11. As to language, propriety is obtained by grammar, rhetoric, and poetry. 1. The grammar of the first six years in question will be that the child should be able to express in his own language so much as it knows of things, even though it speak imperfectly;[2] yet let it be to the point, and so articulated as that it may be understood. 2. Their rhetoric will be to use natural actions, and, in case they hear, to understand and repeat a trope or a figure. 3. Their rudiments in poetry will be to commit to memory certain verses or rhymes.

12. Care must be taken as to the method adopted with children in these things, not apportioning the instruction precisely to certain years or months (as will afterwards be done in the other schools), but in general only, for the following reasons: 1. Because all parents cannot observe such order in their homes as prevails in public schools, where no unusual matters disturb the regular course of things. 2. Because in this early age all children are not endowed

  1. Comenius was one of the first to recognize the educational value of manual training. “Learn to do by doing,” was one of his cardinal maxims. Locke and Rousseau accepted this maxim.
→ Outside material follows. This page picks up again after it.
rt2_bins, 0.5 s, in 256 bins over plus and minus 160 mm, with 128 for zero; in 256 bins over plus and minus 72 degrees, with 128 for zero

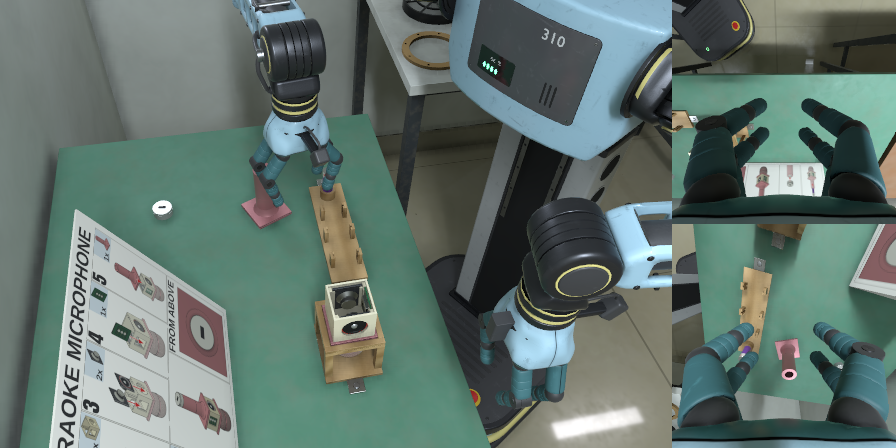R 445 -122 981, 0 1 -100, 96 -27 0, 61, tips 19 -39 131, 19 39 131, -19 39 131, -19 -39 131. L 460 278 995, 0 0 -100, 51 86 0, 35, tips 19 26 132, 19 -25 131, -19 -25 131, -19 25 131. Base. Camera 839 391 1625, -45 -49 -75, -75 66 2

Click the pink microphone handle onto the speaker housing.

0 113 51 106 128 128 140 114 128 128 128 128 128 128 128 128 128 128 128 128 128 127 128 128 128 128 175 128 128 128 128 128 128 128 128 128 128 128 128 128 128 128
The former wrote: “I cannot forbear to say, I would have my gentleman learn a trade, a manual trade.”
  2. Ascham quaintly remarks in the Schoolmaster (London, 1864): But if the childe miss, either in forgetting a worde or in changing a good with a worse or in misordering a sentence, I would not have the master either frowne or chide with him, if the childe have done his diligence and used no frowardship therein.”